Remember back in 2005, how George Bush and his acolytes provided us with a series of “purple finger moments”, using the record of the three successive nationwide polls that the US and UN had organized in Iraq as “proof” that the US invasion had led to democracy there?
I was reminded of that when Robert Mugabe produced his country’s own “purple finger moment” in recent days…
Elections on their own do not a democracy make.
In Iraq, the last of those three polls, in December 2005, cemented in place a very heavily sectarianized party system in the country. And because the US occupiers had previously demolished just about all of Iraq’s institutions of national administration and governance, the elected leaders had no levers through which they could even have hoped to govern their country. People should look at Roland Paris’s important work on post-conflict priorities, in which he concludes that the best approach is “institutionalization before liberalization.” What Bremer and Co did was quite a novel approach: “institution destruction before liberalization.” Almost enough to give the whole project of political (and economic) liberalization a bad name.
Like probably all other Quakers, I am strong adherent of democracy in all forms of decisionmaking. But here’s something worth thinking about: In our own internal governance, we never have votes at all! We decide everything by seeking “the unity of the meeting,” and in the event of differences we simply carry on discussing and deliberating together until we arrive at it. In the event of a lengthy stalemate, the holdouts may choose to “stand aside” and allow a decision they’re uncomfortable with to proceed. (Or they may not.) But our version of democracy is based on the idea that any individual, even if she is only one person in a large gathering, may be the one who has the right idea; and therefore everyone should be fully and respectfully listened to and engaged with.
Maybe in the broader world, that kind of lengthy deliberation is not often possible, and hence voting may– on some basis– be the best way to proceed. Though even then, you want to make very sure you don’t get a “dictatorship of the majority” that rides rough-shod over the concerns and needs of any minority.
In international diplomacy, consensus is nearly always a better way to proceed than through factionalism and voting.

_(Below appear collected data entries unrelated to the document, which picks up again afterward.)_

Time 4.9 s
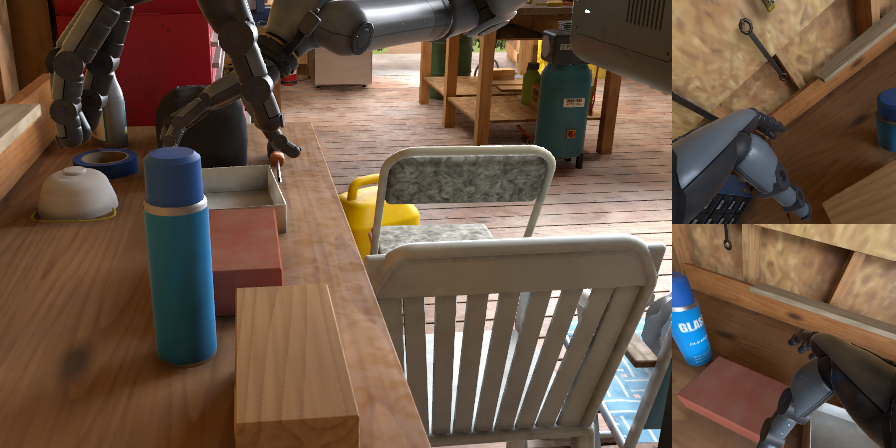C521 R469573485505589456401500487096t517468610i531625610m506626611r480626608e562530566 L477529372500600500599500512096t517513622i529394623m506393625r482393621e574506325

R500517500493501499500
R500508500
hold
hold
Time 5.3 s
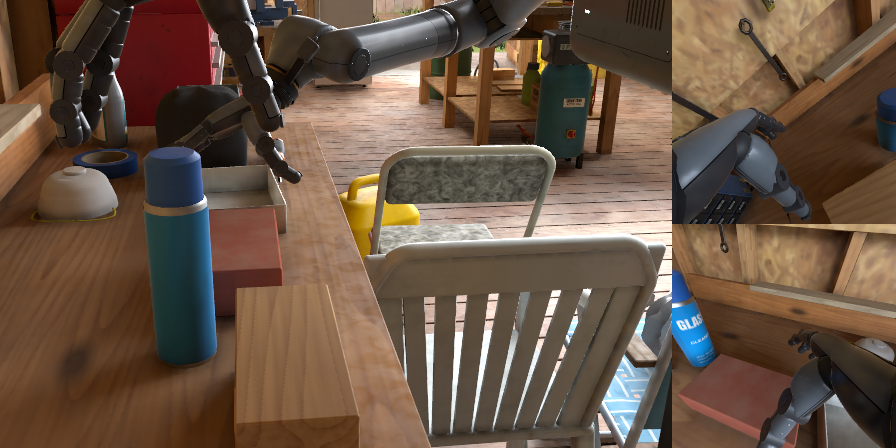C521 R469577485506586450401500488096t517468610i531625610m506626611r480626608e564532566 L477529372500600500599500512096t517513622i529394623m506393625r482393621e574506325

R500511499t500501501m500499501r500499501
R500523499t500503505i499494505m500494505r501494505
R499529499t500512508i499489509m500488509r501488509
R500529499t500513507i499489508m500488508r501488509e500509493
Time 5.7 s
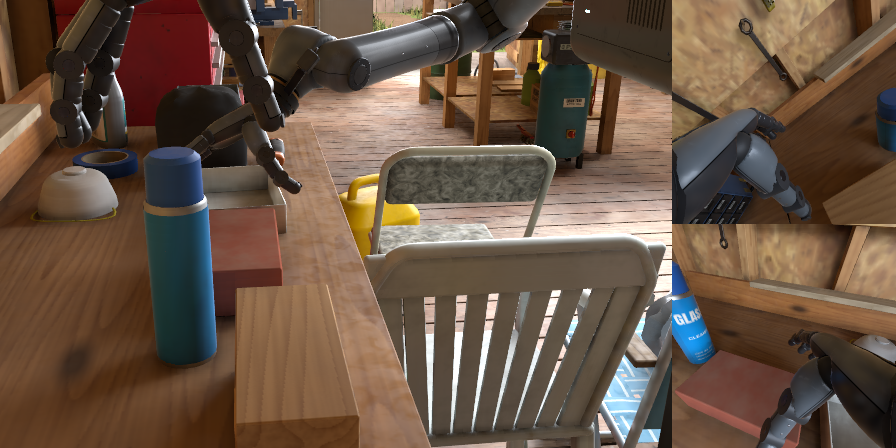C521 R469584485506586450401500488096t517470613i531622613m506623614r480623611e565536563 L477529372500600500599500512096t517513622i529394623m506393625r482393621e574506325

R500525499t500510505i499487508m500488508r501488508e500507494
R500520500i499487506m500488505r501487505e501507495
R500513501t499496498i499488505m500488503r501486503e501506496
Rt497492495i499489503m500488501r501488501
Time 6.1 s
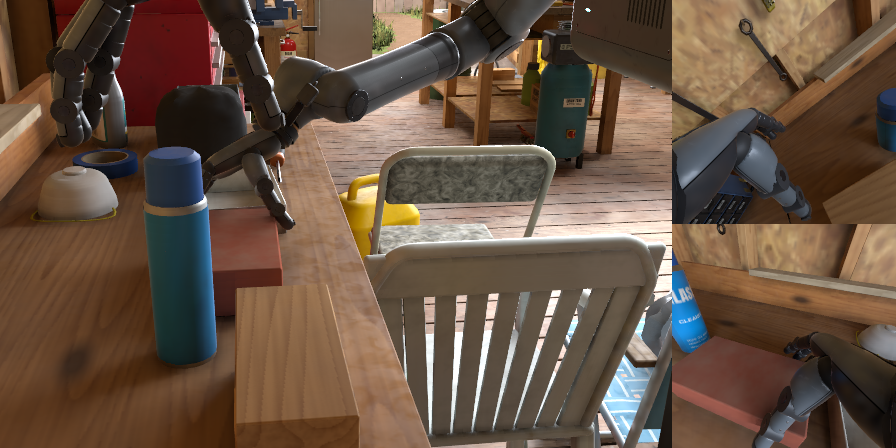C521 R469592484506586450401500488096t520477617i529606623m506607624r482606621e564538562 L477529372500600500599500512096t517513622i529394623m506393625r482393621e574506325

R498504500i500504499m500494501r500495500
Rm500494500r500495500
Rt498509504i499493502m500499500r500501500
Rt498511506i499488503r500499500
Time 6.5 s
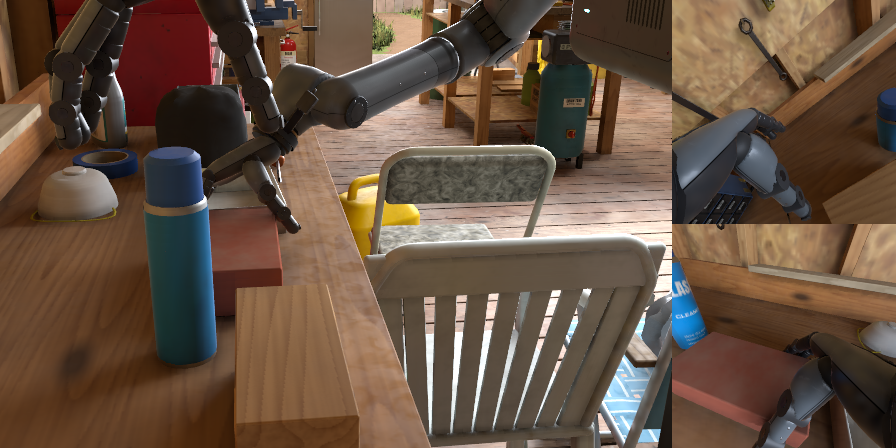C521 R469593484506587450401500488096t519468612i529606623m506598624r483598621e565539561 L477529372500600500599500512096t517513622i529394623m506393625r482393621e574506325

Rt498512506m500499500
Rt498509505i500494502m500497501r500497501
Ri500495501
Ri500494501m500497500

So if voting– and all those purple finger moments– do not, actually, tell us anything particularly useful about whether a country is truly democratic or not, what does democracy actually consist of?
In my view, it rests on two core convictions:
- 1. The conviction that differences of opinion should always be resolved through non-violent and non-coercive means– through deliberation, discussion, and negotiation, rather than through violence or coercion. Voting may (or may not) be a part of this; but the party that “wins” any particular vote has to remain committed to not using violence or coercion against the “minority”; and
2. A deep conviction in the equal worth of every human person. As Jeremy Bentham put it: “Each one counts for one, and only one.” No-one should belong to any special class that is above the law. The views of even the humblest person in society should be sought out, included, and valued.
If we can promulgate adherence to these two principles in all the communities of which we are a part– including the community of all humankind– then surely our communities will flourish!
But the idea that “democracy” can be exported to other countries through violence and war is quite bizarre. War and invasion demonstrate that it is quite okay to resolve policy differences through violence and coercion.